The Thermals @ The Columbus Theater Providence, R.I. April 26, 2016

Thermals 1Some artists have the ability to stop me dead in my tracks upon first exposure. That eureka moment that causes one to drop everything they are doing and run to the record store or, if you must, the digital music shop. Upon hearing and subsequently freaking out over The Thermals No Culture Icons in 2003 I immediately jumped in the car, drove to my local Newbury Comics, and snatched up a copy of the band’s full length debut, More Parts Per Million. Since that day The Thermals have gone on to release six more LP’s, including We Disappear, which the band recently issued on Saddle Creek Records and are currently supporting on their current U.S. tour.
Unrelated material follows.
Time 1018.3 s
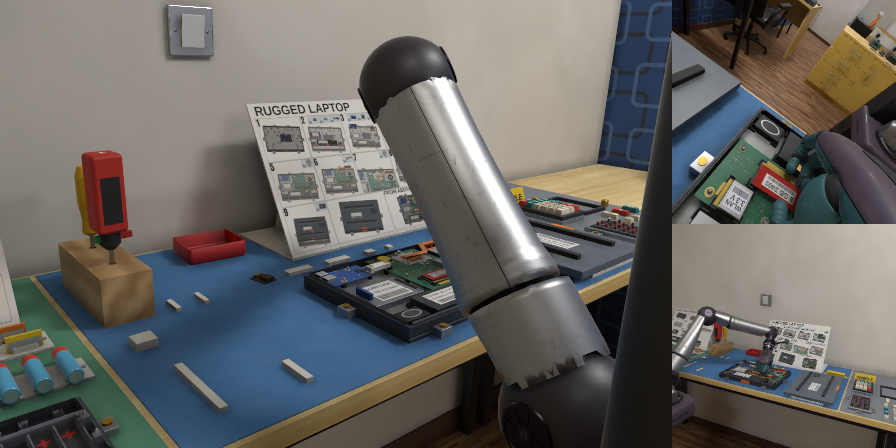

Since re-opening in 2011, Providence’s Columbus Theater has played host to an impressive line-up of national and regional acts, but inexplicably I had never set foot in the 90 year old venue until this past Tuesday evening when Portland, OR’s noise pop outfit, The Thermals made their R.I. Live debut. As I walked into the theater I was ushered upstairs to the intimate 200 seat theater which resides above the venues namesake and 1492 capacity room. After a raucous and impressive set from openers Summer Cannibals, The Thermals took to the stage and wasted little time before kicking off their set with the1-2 punch of Into The Code and My Heart Went Cold from their latest LP. With assistance from bassist, Kathy Foster, Drummer Westin Glass, and lead guitarist Jessica Boudreaux (of Summer Cannibals), Hutch Harris led the quartet through a rousing set of cherry picked tracks from the bands catalog, with particular focus on the new material found on We Disappear as well as their critically lauded 2006 release, The Body, The Blood, The Machine. Having Boudreaux on board only aided the band to unleash dynamic and bounteous layers of guitar fuzz which in turn allowed Harris to ditch his telecaster at times, channel his inner David Byrne and whip the crowd into a frenzy. The set drew to a close with some the bands strongest material, for hair raising performances of Power Doesn’t Run On Nothing and I Hold The Sound. After a short break, The Thermals kicked off their encore with the very song that stopped us in our tracks 13 years ago with just as much ferocity and grit as they demonstrated on their debut, albeit with a little more sweat and swagger.